Desculpa lá, Bruno, mas o teu pai era um tonto, um pateta que pensava que o intelecto salvava o mundo, um chato que começava a renegar o prazer que lhe dava o rock and roll e se enfronhava, cada vez mais, no trabalho. Estou destacado em Mirandela e a angústia apodera-se de mim, residimos em Guimarães e eu só venho a casa de 8 em 8 dias.
O tempo acabou. O bébé está pronto a brotar do ventre da Marinha. Como vai ser? Sinto que vou passar um enorme cansaço psicológico, e do outro lado, tudo estará resolvido. Como será ele? Gordo? Magro? Bonito? Feio? Sou um cobarde! No fundo, tenho medo que não seja uma criança, mas um monstrozinho, vitima da nossa ignorância! Como será? Quando será? O abismo das possibilidades! Nessa semana não me apetecia ir trabalhar, mas que angústia!
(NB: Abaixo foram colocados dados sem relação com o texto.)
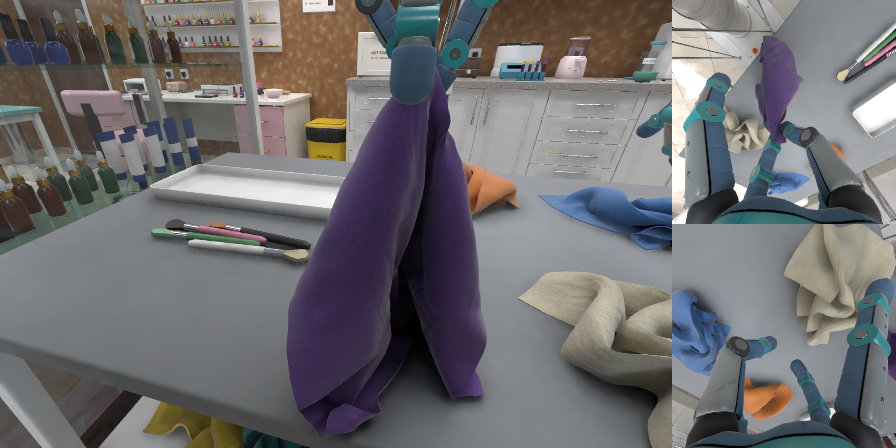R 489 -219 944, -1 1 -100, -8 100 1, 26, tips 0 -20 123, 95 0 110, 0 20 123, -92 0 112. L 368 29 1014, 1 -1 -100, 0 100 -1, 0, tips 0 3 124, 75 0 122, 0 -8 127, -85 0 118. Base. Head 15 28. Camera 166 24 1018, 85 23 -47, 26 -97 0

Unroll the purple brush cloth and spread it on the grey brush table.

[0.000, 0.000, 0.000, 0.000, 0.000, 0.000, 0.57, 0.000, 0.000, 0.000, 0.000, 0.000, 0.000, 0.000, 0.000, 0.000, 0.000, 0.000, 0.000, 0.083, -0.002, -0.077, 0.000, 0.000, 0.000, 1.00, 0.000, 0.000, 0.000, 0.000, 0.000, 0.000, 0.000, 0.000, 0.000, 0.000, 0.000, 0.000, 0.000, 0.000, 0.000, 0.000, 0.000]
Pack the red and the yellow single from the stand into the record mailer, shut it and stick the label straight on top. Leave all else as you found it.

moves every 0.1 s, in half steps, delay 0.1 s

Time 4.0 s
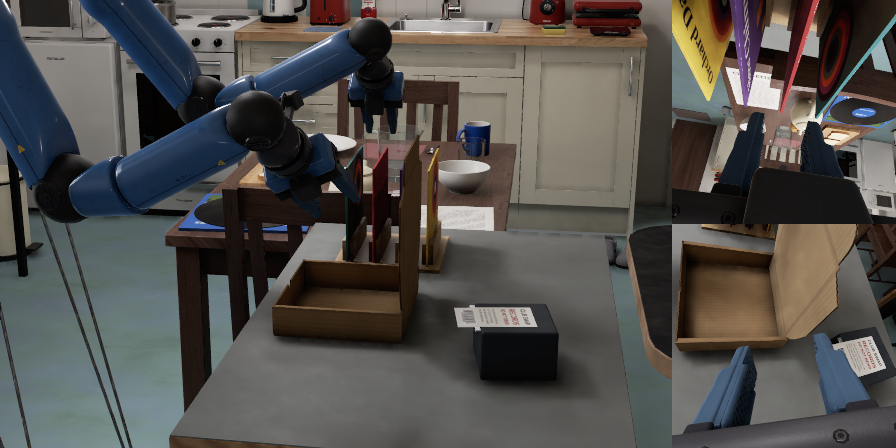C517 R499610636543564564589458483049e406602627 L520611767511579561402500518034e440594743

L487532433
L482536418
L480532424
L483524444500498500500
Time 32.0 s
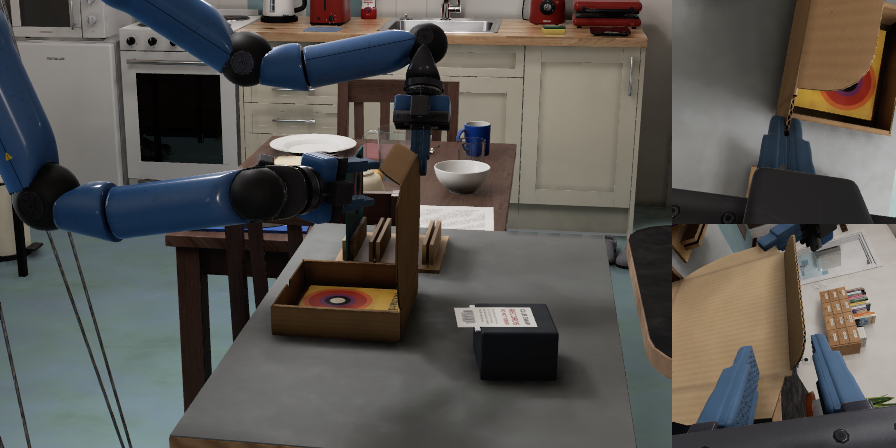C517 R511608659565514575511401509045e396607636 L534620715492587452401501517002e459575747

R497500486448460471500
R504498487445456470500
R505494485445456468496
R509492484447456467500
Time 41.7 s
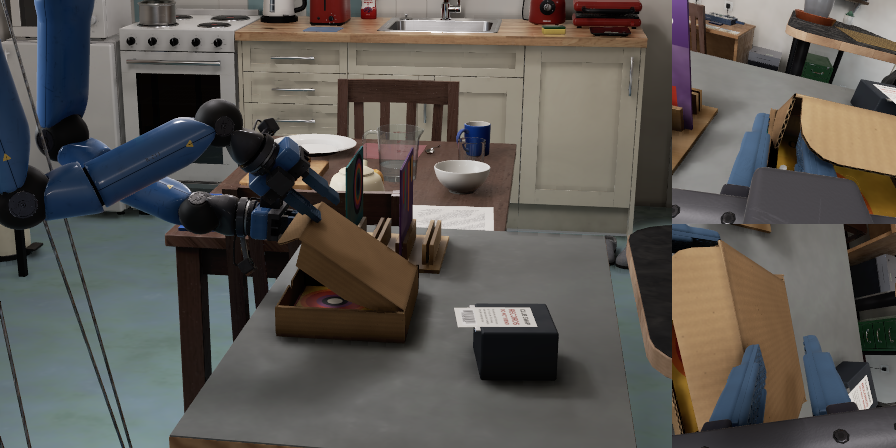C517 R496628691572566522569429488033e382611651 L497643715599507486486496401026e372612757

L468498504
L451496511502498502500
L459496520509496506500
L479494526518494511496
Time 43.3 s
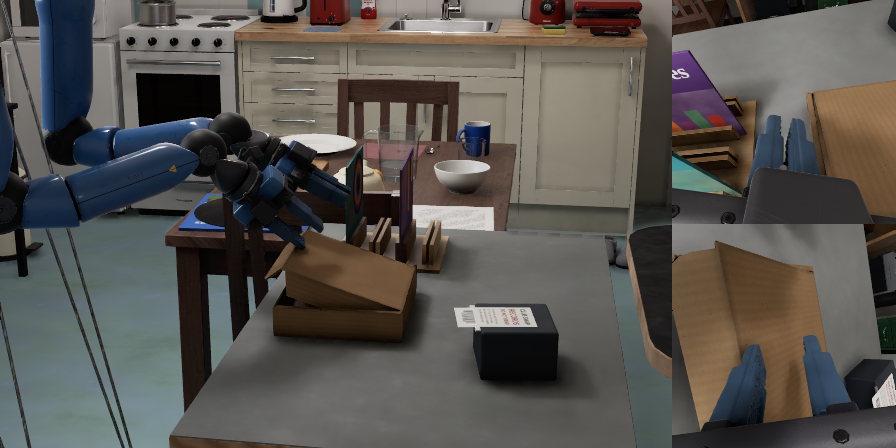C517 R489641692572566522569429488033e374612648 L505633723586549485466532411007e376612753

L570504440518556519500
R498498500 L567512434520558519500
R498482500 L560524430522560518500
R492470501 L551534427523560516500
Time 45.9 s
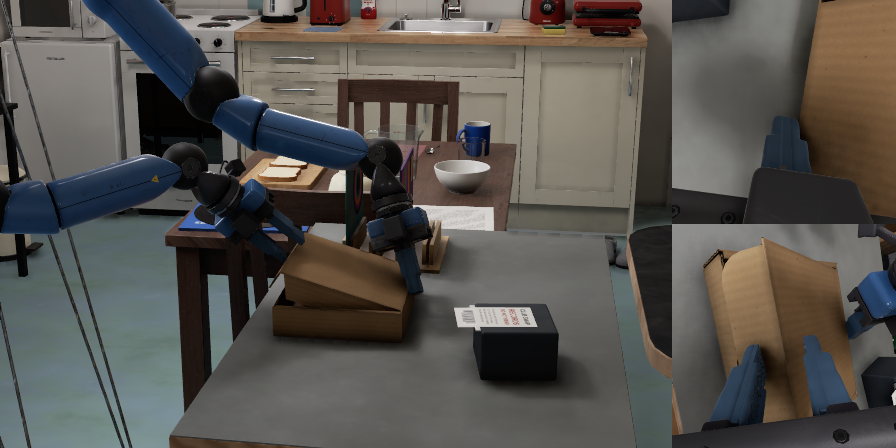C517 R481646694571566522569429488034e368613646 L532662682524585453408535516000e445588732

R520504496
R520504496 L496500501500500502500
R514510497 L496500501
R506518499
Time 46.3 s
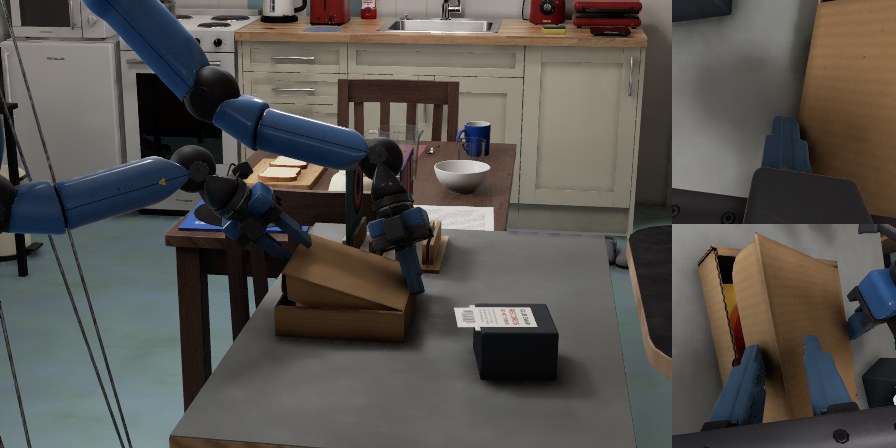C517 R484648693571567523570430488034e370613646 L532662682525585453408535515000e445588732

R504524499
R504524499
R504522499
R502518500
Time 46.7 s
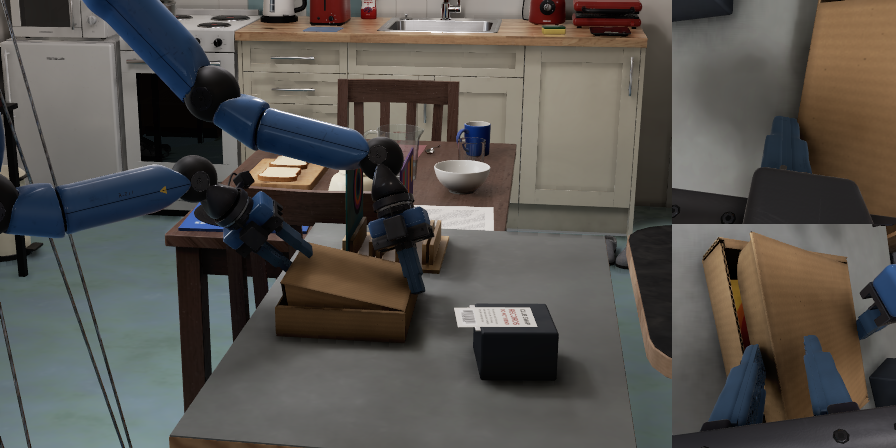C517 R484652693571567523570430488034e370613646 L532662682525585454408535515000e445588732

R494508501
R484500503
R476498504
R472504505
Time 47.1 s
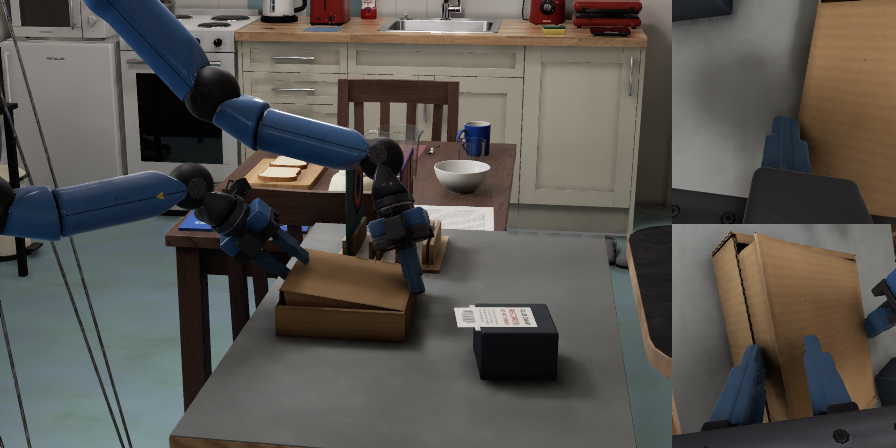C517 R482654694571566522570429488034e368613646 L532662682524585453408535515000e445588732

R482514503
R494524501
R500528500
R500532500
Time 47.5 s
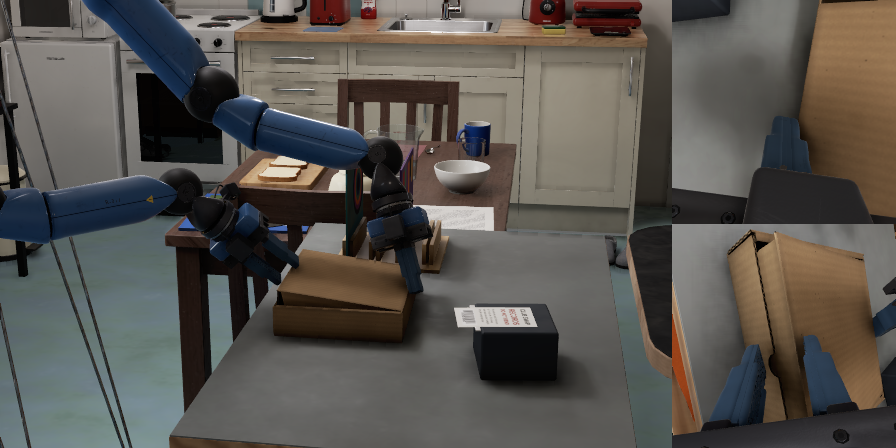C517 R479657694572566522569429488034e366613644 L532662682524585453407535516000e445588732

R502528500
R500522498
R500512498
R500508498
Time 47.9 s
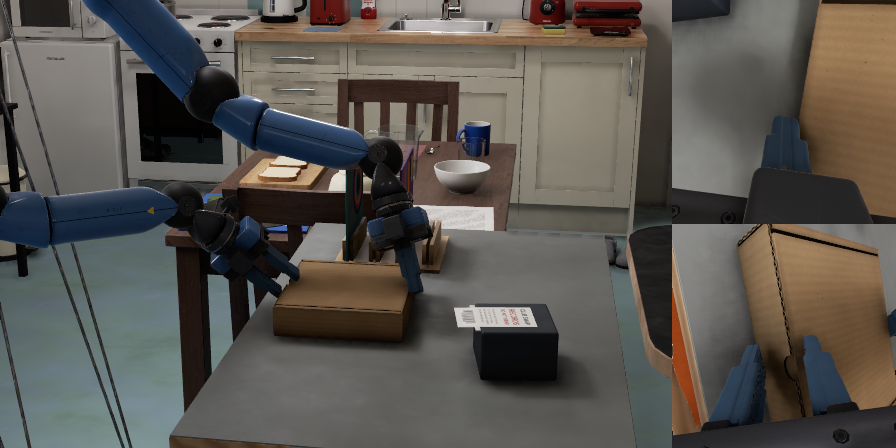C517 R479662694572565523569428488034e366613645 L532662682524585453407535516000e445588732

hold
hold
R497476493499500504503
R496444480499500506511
No dia 14 de Abril de 1980, A Marinha foi trabalhar, mas as 10 horas teve que ir para o Hospital de Guimarães.
E lá estava a Marinha, a valentona, que só chamou a enfermeira quando sentiu que o bébé ia nascer, que não gritou. E lá estava o Bruno todo pimpão, com a cara de quem já tinha nascido há dias, dormindo calmamente. Ah! Monstros e fantasmas e sei lá o quê todo o resto de cretinices que me encheram a cabeça durante estes dias! Venho de Mirandela para Guimarães de táxi, era o transporte que tinha mais próximo e rápido.
É mesmo um bébé, pronto!
Todos o acharam bonito, mas mesmo que não fosse, era o Bruno!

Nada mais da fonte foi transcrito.